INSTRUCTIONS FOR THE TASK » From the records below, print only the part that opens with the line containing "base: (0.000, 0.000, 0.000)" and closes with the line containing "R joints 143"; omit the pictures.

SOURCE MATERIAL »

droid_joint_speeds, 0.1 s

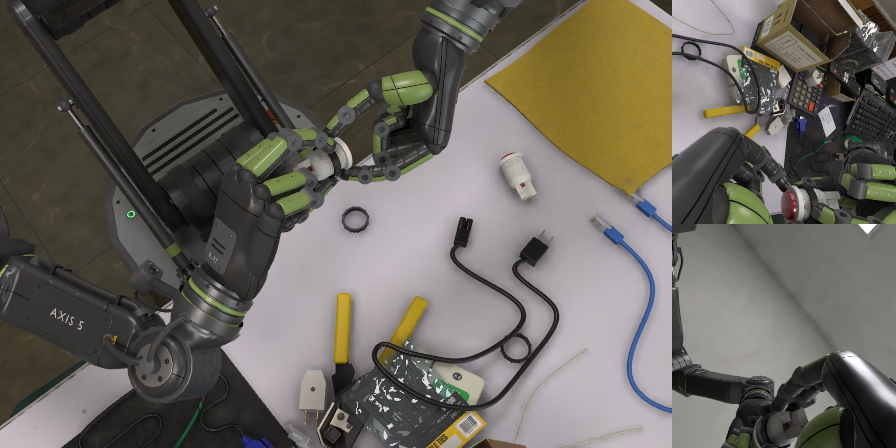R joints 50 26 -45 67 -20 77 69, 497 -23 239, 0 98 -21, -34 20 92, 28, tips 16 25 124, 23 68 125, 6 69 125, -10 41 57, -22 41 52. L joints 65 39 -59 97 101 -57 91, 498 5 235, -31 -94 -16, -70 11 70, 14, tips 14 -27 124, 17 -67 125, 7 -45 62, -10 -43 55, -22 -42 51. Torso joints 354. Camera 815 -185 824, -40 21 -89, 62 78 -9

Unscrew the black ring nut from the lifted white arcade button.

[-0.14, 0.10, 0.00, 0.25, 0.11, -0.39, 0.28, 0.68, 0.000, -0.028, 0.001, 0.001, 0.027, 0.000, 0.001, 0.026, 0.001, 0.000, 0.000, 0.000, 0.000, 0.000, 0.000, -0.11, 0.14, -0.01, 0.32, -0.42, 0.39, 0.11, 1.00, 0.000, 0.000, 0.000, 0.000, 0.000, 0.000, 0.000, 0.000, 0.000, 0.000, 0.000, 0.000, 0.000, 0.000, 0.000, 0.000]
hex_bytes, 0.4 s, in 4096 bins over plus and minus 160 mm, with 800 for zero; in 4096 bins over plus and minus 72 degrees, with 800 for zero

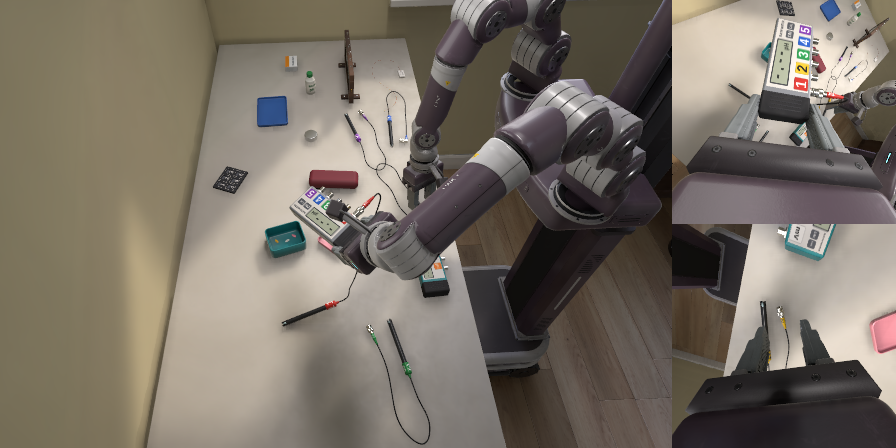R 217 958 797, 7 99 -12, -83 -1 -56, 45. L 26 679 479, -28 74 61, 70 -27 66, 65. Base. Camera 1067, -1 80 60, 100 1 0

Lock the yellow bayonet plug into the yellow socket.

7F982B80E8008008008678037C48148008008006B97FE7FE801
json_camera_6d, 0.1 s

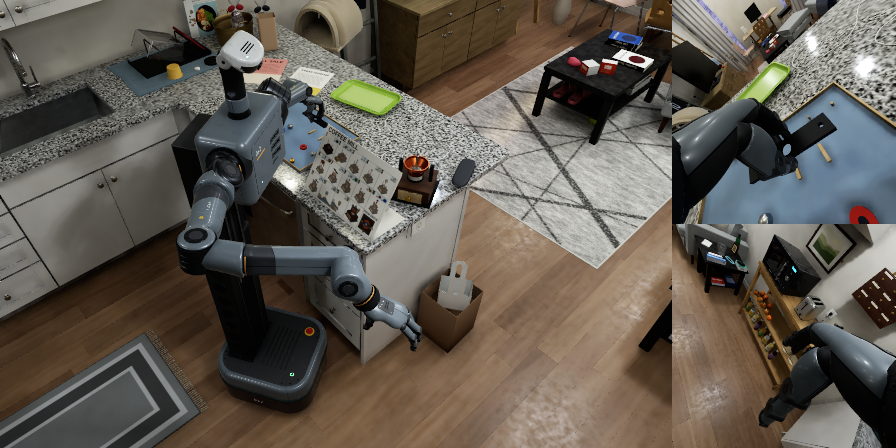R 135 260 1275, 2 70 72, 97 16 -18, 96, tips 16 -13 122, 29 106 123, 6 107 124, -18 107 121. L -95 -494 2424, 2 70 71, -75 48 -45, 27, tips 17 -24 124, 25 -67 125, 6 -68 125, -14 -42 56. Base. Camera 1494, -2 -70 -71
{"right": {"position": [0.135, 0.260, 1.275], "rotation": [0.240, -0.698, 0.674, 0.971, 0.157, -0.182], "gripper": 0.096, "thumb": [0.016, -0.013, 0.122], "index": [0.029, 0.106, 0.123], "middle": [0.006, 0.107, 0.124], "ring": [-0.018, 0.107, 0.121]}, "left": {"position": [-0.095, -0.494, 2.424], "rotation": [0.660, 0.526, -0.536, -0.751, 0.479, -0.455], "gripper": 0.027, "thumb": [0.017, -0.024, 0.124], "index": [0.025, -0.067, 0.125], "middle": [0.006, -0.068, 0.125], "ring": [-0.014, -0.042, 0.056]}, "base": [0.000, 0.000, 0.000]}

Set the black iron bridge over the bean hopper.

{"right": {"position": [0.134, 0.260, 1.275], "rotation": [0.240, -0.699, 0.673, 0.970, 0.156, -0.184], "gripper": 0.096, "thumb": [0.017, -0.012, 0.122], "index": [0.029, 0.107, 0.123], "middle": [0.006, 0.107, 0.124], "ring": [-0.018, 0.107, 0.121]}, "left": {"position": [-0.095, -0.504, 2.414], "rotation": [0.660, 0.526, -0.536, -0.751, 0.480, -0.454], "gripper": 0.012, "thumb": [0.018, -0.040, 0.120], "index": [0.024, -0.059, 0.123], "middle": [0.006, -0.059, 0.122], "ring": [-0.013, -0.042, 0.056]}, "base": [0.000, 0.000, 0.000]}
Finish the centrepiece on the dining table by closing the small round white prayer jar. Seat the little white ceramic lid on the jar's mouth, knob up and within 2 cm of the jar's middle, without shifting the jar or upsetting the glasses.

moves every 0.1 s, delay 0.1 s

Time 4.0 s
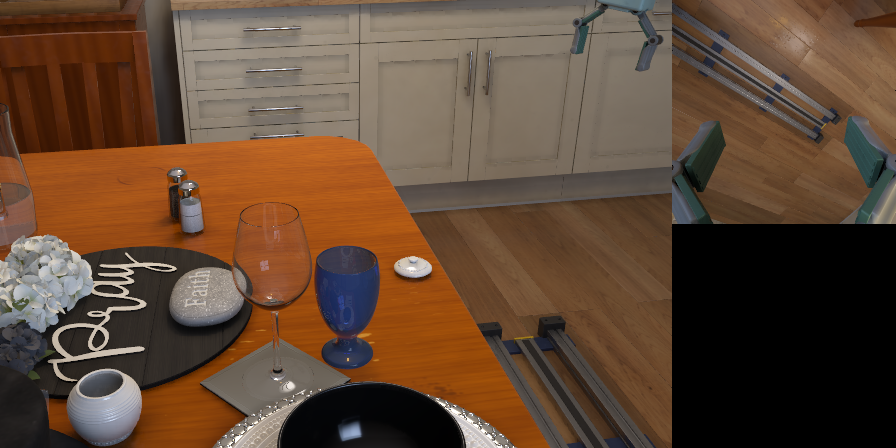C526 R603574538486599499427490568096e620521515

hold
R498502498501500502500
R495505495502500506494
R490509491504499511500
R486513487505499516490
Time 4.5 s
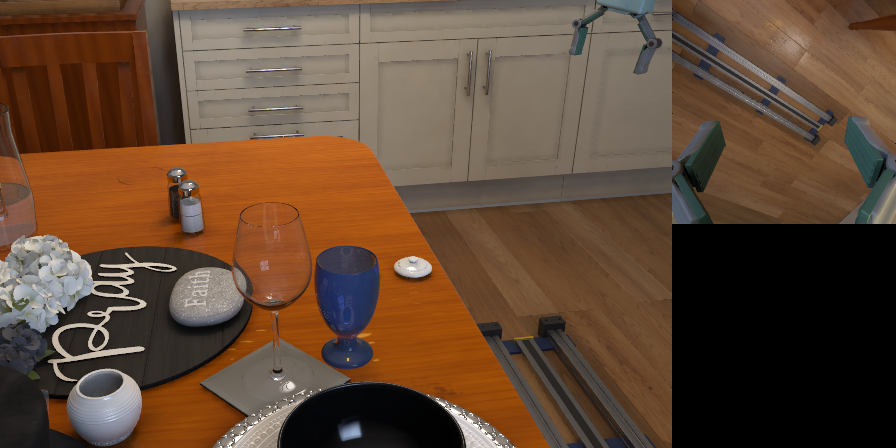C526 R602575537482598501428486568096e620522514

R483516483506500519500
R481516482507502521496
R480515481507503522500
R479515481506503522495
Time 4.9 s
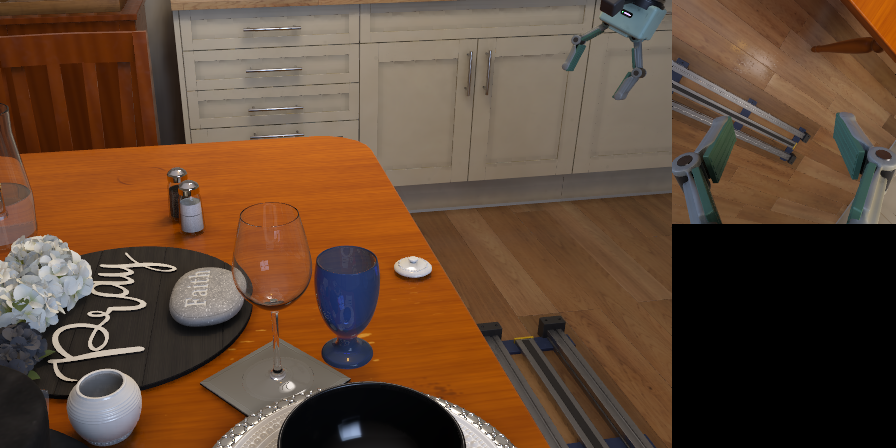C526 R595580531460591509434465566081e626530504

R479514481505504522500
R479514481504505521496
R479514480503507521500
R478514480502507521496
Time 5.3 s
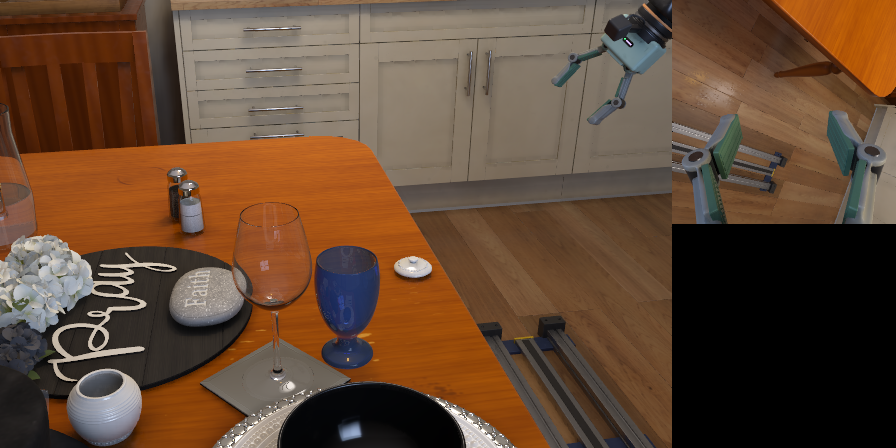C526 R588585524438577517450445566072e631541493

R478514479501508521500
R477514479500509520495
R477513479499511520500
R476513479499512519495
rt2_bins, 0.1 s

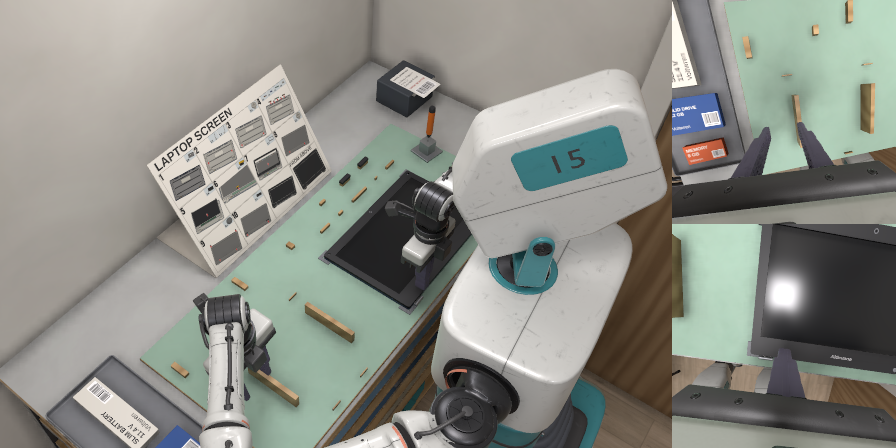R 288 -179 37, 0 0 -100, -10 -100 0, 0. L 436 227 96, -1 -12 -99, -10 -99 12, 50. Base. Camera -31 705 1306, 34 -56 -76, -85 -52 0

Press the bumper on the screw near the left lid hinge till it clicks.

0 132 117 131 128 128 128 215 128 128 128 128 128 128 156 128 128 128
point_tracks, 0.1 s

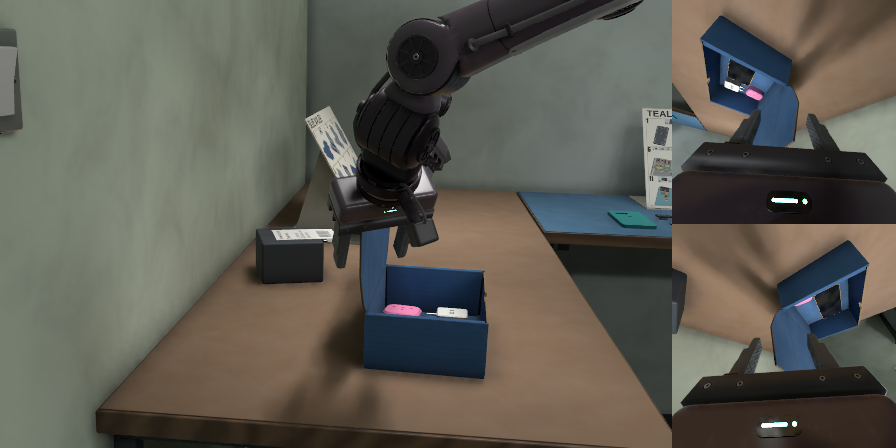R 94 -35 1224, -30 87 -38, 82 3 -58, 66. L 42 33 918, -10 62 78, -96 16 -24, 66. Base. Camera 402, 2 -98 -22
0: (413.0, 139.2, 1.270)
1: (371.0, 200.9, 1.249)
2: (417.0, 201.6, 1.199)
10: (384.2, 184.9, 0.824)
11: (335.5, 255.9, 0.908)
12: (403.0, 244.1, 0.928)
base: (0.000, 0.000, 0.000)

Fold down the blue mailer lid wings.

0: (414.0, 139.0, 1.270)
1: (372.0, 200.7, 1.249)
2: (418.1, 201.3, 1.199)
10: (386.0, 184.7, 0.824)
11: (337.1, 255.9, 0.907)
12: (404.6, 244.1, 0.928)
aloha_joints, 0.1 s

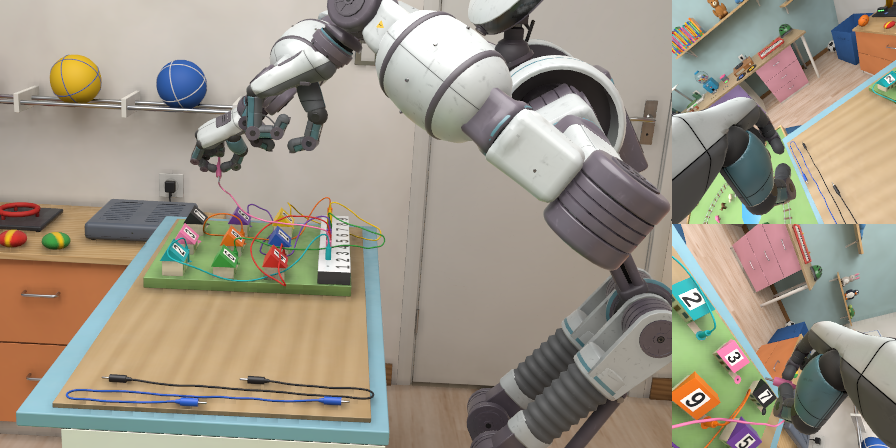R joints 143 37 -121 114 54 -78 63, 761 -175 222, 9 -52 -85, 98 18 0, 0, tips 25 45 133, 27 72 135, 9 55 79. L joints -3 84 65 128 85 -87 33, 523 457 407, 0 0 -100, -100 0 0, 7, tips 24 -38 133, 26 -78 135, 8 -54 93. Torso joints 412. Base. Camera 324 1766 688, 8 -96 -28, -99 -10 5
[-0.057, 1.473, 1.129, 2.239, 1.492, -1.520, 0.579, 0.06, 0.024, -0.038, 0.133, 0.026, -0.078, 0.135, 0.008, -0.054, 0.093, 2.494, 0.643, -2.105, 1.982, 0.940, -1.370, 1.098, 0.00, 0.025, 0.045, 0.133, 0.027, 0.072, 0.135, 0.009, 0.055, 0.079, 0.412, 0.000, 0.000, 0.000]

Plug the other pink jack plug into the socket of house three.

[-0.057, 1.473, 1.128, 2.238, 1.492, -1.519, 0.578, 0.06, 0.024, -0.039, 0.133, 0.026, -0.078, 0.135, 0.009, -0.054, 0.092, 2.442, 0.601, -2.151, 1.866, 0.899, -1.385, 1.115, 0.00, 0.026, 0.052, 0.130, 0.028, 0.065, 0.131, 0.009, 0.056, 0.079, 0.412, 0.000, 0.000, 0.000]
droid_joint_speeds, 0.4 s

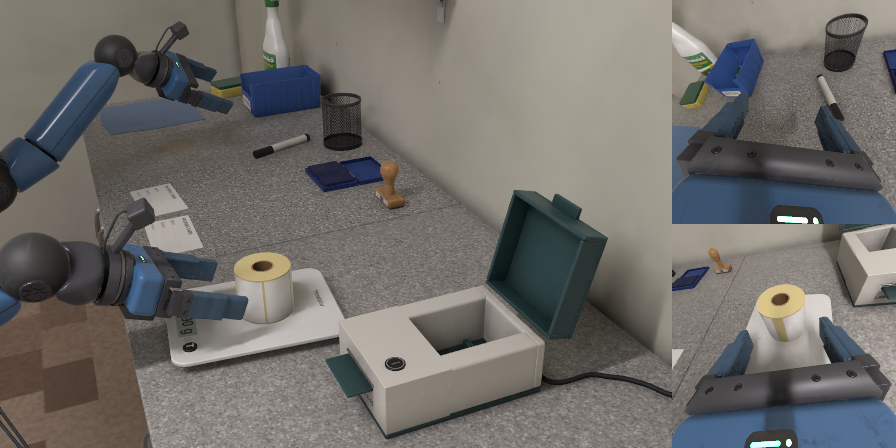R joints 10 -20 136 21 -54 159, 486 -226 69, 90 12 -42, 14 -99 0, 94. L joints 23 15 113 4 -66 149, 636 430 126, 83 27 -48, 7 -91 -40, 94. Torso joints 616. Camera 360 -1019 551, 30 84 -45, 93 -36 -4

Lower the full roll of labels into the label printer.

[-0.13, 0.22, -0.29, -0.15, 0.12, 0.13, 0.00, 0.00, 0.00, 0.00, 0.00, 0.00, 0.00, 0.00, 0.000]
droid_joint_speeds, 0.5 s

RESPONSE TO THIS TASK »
base: (0.000, 0.000, 0.000)

Fold down the blue mailer lid wings.

0: (414.0, 139.0, 1.270)
1: (372.0, 200.7, 1.249)
2: (418.1, 201.3, 1.199)
10: (386.0, 184.7, 0.824)
11: (337.1, 255.9, 0.907)
12: (404.6, 244.1, 0.928)
aloha_joints, 0.1 s

R joints 143 37 -121 114 54 -78 63, 761 -175 222, 9 -52 -85, 98 18 0, 0, tips 25 45 133, 27 72 135, 9 55 79. L joints -3 84 65 128 85 -87 33, 523 457 407, 0 0 -100, -100 0 0, 7, tips 24 -38 133, 26 -78 135, 8 -54 93. Torso joints 412. Base. Camera 324 1766 688, 8 -96 -28, -99 -10 5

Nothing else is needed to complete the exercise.